Jika di tanya bagaimana perasaan Vania? Senang, sedih dan merasa tidak pantas di cintai orang sempat seperti Raja. Perasaannya ke pria itu sangat jauh berbeda dengan yang di rasakannya pada Rio dulu.



Bohong kalau selama bersahabat dengan Raja, Vania tidak pernah kagum. Tapi hanya sekedar itu karna waktu itu banyak perempuan yang menyukai Raja dan setiap bulannya sahabatnya itu pasti mendapatian coklat di lacinya.



Sama halnya dengan Rio, tapi Raja tak pernah menerima cinta penggemarnya berbanding dengan sepupunya. Tapi meski begitu, Raja pernah sesekali berpacaran dengan perempuan tercantik di sekolah, yang tidak pernah tertarik pada sahabatnya itu.



Lamunan Vania buyar mendengar ketukan. "Permisi Bu," ucapnya sambil tersenyum sungkan.



"Ada apa, Sandra?" tanya Vania pada anak perempuan yang kini mendaratkan bokongnya di kursi di depannya.



"Hmm... Buk, Bayu dan Angga berantem lagi."



"Di mana?"



"Di dalam kelas, Bu." jawab Sandra dengan jujur ,lalu mengikuti langkah Vania keluar dari ruang BK.



Di jalan menuju kelas Sandra, langkah Vania terhenti karna panggilan Sandra.



"Bu, jangan bilang pada siapa pun kalau saya yang mengadu ya.." mohon anak itu yang di angguki Vania, lalu melanjutkan langkah pada kelas Bayu dan Angga di mana juga itu kelas Sandra.



"Saya tadi keluar kelas izinnya mau antar tugas, jadi Bu Vania jalan aja sampai ke kelas sendiri." ujar Sandra dengan langkah melambat.



"Brengsek! Ngaku aja sahabat tapi nyatanya lo jadi duri di hubungan kami!" Teriakan di dalam kelas itu semakin membuat Vania berjalan dengan cepat.

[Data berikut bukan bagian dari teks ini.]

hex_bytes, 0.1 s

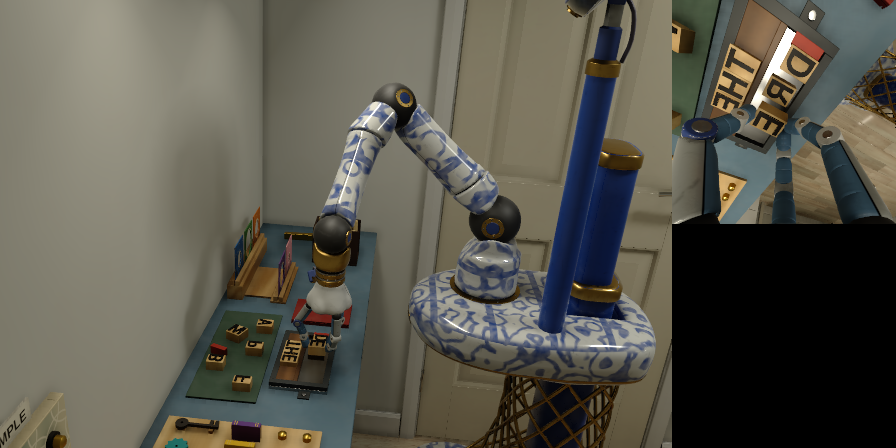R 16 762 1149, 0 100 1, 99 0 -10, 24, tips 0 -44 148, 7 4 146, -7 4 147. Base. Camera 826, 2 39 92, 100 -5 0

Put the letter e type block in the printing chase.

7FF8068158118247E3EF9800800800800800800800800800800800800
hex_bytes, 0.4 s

"Maksud lo apa sih? Gue ngga pernah jadi duri di hubungan lo!"



"Tampang sok polos ini nih buat gue ngga percaya dengan persahabatan yang katanya normal itu!"



"Maksud lo?"



"Cih... Sok ngga tahu lagi, dari cara lo melihat Lani udah kelihatan kalau lo itu suka sama dia."



Vania akhirnya sampai di depan pintu kelas yang tertutup tidak lagi mendengar suara apa pun dan hal itu membuatnya semakin khawatir.

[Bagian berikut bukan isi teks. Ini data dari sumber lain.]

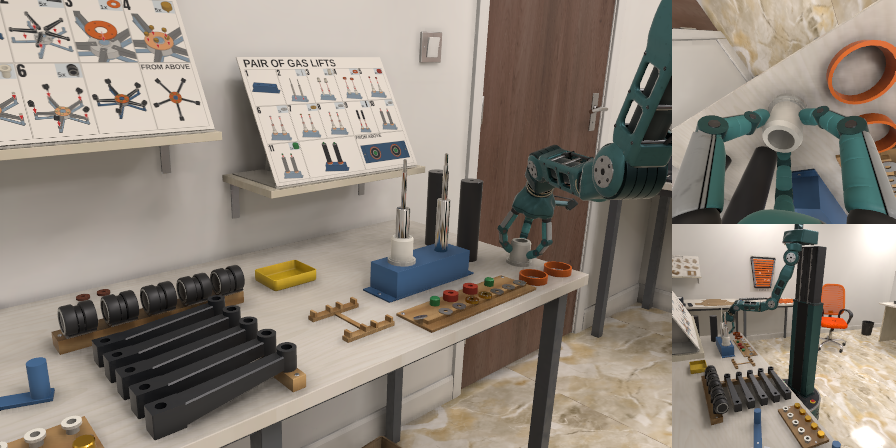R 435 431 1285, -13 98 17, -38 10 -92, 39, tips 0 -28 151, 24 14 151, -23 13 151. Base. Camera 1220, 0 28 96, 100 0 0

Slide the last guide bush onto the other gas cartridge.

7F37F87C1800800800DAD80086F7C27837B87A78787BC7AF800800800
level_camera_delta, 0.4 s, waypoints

"Munafik! Ngaku aja apa susahnya, ha?! Mau lo menyangkal bagaimanapun mata semua kelas ngga buta melihat perhatian lo ke pacar gue selama ini!"



Vania membuka pintu itu dengan kasar dan murid yang melihatnya kaget lalu berjalan menuju tempat duduk masing-masing. Sementara dua murid laki-laki itu masing berdiri di tempat yang sama tanpa ada yang mau mengalah.



"Kalian yang di luar kembali ke kelas masing-masing!"



"Dan kamu juga kamu! Duduk ke tempat kalian!" perintah Vania lagi setelah benar-benar duduk di kursinya, lalu tanpa sengaja matanya kembali melihat ada seseorang murid yang masih berdiri luar lebih tepatnya di depan kaca.



"Oh ya, kamu kesini!" panggil Vania pada murid itu.



"Kamu satu kelas kan dengan Melani?" tanya Vania ketika murid itu berdiri di depan mejanya lalu mengangguk.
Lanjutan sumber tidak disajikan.